アメリカまで辿り着いた不法移民の子供1475人が行方不明。なぜそれでも彼らはアメリカを目指すのか?
2018.06.16
白石和幸
6月に入って、パナマと米国の間で協力して不法移民の取り締まり部隊の創設が合意された。パナマは運河や自由貿易区を持ち、港湾とロジスティック運輸面において世界の中継地となっている。(参照:「El Pais」)
それは裏を返して見れば人的にも中継地として人の出入りが多いということになる。それを利用してこれまでもアフリカ、アジア、南米からの移民が米国に向けて出発する起点がパナマなのである。
米州機構(OAS)の外務担当マヌエル・ゴンサレスが2016年5月の時点で、南米から中米に向けて9000人以上がパナマを中継していると述べている。実際にブラジル、ベネズエラ、ペルー、エクアドルを出国してそのルートをチャレンジした人たちの語ったところによると、まずコロンビアを通過して中米7か国からメキシコに到達するのだという。しかし、通過する各国の国境警備が厳しくなり、人を移送するのを商売にしている組織も一部解体を余儀なくさせられているという。(参照:「El Pais」)
米墨国境にすら辿り着けない不法移民志願者たち
アフリカのコンゴから妻と子供一人を連れて2016年11月に出国したケンボさんは、パナマとコスタリカの国境地帯で5か月間足止めさせられた時に“コヨテ”に騙されたことに気づいたという。“コヨテ”というのは不法移民者を目的地まで警備隊の監視から逃れて移送する人たちのことである。コヨテは当初、ケンボに50日でメキシコの国境まで到達することを約束していたそうだ。彼はこれにチャレンジするために家と車を売って6000ドル(65万円)を移動の旅費としたという。

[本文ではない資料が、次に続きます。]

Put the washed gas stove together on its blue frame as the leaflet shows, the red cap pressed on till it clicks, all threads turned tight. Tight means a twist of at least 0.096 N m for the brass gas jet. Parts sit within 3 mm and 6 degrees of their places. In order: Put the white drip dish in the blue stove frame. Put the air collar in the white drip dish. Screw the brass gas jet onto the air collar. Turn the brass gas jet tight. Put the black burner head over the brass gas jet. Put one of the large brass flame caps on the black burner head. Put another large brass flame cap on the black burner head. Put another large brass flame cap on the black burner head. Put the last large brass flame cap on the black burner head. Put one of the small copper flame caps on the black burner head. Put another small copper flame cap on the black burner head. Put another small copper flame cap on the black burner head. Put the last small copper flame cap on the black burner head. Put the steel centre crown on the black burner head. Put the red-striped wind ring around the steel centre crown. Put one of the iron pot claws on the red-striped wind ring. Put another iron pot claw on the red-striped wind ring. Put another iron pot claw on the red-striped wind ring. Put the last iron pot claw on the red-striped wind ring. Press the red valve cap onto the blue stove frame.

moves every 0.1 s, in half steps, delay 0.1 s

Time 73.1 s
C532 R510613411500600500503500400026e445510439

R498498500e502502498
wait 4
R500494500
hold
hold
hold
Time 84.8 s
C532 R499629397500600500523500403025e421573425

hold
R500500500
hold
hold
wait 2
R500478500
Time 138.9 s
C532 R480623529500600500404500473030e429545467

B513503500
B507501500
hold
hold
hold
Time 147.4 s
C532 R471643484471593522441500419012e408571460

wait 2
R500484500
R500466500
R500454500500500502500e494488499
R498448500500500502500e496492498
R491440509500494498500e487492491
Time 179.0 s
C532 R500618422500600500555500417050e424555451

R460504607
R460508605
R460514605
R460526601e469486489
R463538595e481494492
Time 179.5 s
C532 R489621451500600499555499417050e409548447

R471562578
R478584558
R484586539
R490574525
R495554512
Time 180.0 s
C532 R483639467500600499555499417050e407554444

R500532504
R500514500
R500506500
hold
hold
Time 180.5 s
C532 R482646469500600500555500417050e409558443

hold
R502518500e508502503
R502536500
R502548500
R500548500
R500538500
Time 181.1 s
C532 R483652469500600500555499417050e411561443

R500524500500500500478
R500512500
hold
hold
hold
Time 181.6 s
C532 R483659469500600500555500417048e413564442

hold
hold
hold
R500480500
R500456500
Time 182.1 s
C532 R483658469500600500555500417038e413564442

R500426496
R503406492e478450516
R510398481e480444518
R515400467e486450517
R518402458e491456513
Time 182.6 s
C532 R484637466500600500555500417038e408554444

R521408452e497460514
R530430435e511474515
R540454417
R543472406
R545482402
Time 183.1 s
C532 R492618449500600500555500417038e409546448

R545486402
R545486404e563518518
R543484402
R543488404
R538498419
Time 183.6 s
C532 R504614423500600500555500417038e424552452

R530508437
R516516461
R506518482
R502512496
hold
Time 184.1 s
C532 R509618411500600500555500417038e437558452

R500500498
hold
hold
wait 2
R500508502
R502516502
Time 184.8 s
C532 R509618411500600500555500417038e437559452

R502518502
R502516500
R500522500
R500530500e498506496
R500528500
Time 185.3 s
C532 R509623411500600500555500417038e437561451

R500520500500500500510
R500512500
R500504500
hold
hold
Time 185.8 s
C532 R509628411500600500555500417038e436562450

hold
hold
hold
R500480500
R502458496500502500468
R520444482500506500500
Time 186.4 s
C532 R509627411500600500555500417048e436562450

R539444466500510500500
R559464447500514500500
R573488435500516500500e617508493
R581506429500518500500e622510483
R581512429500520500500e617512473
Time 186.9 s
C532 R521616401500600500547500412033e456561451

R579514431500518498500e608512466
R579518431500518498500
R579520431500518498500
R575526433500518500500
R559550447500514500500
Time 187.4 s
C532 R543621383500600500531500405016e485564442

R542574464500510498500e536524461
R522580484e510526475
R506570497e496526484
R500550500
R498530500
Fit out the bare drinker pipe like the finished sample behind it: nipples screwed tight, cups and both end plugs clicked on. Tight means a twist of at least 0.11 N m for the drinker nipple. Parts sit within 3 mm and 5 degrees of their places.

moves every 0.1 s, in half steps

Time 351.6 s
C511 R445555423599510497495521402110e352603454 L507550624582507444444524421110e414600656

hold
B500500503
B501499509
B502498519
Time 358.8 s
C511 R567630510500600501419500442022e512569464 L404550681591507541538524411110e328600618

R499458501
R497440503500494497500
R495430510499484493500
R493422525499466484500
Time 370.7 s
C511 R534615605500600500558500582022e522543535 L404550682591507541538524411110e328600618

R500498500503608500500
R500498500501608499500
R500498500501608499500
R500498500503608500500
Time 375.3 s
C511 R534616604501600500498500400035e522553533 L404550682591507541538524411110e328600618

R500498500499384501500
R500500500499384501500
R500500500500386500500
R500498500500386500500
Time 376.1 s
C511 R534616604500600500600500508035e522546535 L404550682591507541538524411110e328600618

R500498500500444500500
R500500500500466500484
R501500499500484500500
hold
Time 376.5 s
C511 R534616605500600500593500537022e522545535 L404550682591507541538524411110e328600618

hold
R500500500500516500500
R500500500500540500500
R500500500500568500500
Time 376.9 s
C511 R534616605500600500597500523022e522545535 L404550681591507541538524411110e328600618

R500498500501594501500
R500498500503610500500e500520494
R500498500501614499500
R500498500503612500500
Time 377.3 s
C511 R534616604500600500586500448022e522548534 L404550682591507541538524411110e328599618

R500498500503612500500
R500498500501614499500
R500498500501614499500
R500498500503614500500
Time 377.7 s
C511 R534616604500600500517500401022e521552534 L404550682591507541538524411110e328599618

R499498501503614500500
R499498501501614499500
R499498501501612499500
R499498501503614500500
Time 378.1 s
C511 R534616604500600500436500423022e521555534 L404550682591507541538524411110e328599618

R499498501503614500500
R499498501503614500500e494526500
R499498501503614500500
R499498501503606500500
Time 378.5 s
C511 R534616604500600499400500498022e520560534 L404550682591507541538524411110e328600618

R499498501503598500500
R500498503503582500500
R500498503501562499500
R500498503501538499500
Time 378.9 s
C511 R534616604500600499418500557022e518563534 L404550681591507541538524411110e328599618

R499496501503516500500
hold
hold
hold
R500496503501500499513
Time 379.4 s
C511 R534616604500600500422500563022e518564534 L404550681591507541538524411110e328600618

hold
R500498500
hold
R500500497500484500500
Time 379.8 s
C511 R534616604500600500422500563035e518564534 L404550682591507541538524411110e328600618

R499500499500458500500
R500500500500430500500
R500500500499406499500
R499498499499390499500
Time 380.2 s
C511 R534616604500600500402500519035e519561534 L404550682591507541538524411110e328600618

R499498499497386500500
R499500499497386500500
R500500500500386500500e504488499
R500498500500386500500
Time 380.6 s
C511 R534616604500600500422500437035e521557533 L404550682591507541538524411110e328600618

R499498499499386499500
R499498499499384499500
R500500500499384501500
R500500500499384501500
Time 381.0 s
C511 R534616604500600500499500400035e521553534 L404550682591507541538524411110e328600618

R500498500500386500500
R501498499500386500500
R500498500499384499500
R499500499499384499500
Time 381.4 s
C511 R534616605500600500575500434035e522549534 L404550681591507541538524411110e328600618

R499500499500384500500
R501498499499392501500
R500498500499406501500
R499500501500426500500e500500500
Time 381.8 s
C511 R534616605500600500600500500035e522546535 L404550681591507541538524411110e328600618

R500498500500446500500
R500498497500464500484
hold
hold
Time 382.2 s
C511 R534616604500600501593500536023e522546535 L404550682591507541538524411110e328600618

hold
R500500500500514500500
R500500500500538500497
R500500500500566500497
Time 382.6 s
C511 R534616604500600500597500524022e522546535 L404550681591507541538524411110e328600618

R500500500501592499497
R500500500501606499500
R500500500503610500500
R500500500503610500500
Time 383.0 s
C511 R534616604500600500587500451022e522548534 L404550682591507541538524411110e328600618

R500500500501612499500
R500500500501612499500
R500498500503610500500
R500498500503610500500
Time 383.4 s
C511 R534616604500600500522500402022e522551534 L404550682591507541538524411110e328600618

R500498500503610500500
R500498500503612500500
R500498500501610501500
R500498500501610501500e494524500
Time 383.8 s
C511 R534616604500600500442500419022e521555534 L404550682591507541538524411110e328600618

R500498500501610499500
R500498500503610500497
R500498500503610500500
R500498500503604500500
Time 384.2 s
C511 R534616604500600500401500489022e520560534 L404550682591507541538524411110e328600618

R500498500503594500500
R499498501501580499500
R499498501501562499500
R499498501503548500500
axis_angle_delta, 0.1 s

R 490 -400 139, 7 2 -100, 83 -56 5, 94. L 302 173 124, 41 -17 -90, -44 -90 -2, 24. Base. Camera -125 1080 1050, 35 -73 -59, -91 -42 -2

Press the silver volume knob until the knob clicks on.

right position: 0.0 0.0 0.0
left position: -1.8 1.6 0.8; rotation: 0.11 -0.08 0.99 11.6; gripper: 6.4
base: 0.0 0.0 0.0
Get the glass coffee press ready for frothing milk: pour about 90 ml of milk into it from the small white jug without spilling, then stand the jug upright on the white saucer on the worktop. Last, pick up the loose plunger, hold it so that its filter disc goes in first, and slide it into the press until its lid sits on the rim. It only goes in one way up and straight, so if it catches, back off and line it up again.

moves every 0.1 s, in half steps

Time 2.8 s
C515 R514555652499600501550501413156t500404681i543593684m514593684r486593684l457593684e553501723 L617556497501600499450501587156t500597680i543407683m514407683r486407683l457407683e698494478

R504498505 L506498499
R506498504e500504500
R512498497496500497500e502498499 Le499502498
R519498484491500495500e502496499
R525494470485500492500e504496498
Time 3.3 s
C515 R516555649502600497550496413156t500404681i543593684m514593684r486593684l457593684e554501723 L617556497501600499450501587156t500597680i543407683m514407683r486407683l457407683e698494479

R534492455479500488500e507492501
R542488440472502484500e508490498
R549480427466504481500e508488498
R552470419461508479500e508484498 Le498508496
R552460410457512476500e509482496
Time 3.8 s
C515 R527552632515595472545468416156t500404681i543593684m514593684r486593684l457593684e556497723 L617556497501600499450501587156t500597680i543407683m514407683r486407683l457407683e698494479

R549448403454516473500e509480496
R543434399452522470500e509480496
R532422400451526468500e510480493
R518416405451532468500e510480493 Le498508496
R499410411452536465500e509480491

ケンボさんにしてみれば、移動の行程では暴力や強奪の危険性が十分にあるが、アフリカからここまで来るのに艱難辛苦したことを考えると計画を途中で止めることなどできない。ただただ北上して行くのみだという。
パナマを起点にしなくとも、中米で米国に向かう移民が多い国にグアテマラ、エル・サルバドル、ホンジュラスの3か国がある。グアテマラとメキシコの国境近くに位置しているグアテマラのテクン・ウマン(Tecún Umán)市にある「移民の家」を管理しているアデマル・バリリ神父は、「問題は国境を通過することではない、メキシコ国内を移動することである」と指摘している。昨年はここを6000人が利用したそうだ。